The study provides new insights into chest radiographic patterns in COVID-19 and their correlation with clinical severity and laboratory markers.

## Key findings

- Ground glass opacities and consolidations were the most common radiographic findings in COVID-19 patients.
- Radiographic severity scores correlated with clinical severity, in-hospital mortality, and lab parameters like WBC, LDH, CRP, and ESR.

## Abstract

Background: Chest radiography is often the most utilized and primary investigation for patients with COVID-19 pneumonia, however, only limited studies are available evaluating its essence. Therefore, we retrospectively analyzed various chest radiographic patterns in patients with COVID-19 and correlated the radiographic severity index with clinical severity and laboratory parameters.

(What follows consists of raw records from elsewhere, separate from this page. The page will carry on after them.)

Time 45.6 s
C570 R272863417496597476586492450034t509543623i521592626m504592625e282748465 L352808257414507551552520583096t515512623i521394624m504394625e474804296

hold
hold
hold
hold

Methods: In this retrospective study, radiographs of 512 COVID-19 patients diagnosed with pneumonia were assessed, out of which 289 patients satisfying inclusion and exclusion criteria were recruited for the study. The spectrum of radiographic findings was compared with the contemporary clinical and laboratory records.

Results: Ground glass opacities (GGOs; 250/289, 86.5%) and consolidations (166/289, 57.4%) were the most common findings seen in radiographs, with the most common distributions being “basal and peripheral” (92/289, 31.9%), followed by “non-specific pattern” (73/289, 25.3%), “basal” (60/289, 20.8%), and “peripheral” (48/289, 16.6%) patterns. A statistically significant association was seen between the clinical and radiographic severity scores and in-hospital mortality and radiographic severity scores. Also, a statistically significant association was seen between the radiographic severity score and various laboratory parameters (i.e., white blood cell (WBC) count, lactate dehydrogenase (LDH), C-reactive protein (CRP), and erythrocyte sedimentation rate (ESR)).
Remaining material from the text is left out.